Simple and clean, no fancy graphics
Keep the site clean and simple, use the kiss principle. Most successful sites on the web have a simple and clean design.
Lots of internal links
Make sure your web pages are well linked internally; you want to make it as easy as possible for spiders to crawl your web site. As well, a well internally linked web site has a better chance of registering its own pages as backlinks. Make sure you have a site map that includes a link to every page on your site. If you can, link to every single page from each page within your web site.
Register your domain for several years
Not only does an extended registration length protect your brand and identity but its also a positive sign from Google that you are serious about your web site and can improve your Pagerank.
Bribe a webmaster to link to your site who has related content with a good PR (pagerank) and backlinks
OK, we are not actually condoning bribery, but simply making a point (tongue in cheek) that having an established site point to your web site is so important.

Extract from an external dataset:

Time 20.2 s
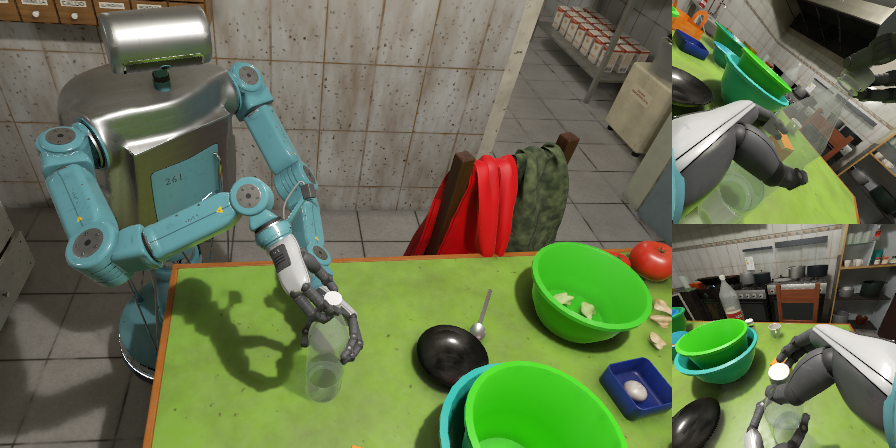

The link will be followed by all the big search engine spiders and start to index your web site without having to manually add your url to their index. As well, it will count as a vote or the linking web site vouching for your new site and give you some instant credibility.
Remember, making a good site that is ranked well and gets search engine traffic is not easy and doesn’t happen over night. Keep adding great content and continue working at it day in and day out and it will eventually pay off.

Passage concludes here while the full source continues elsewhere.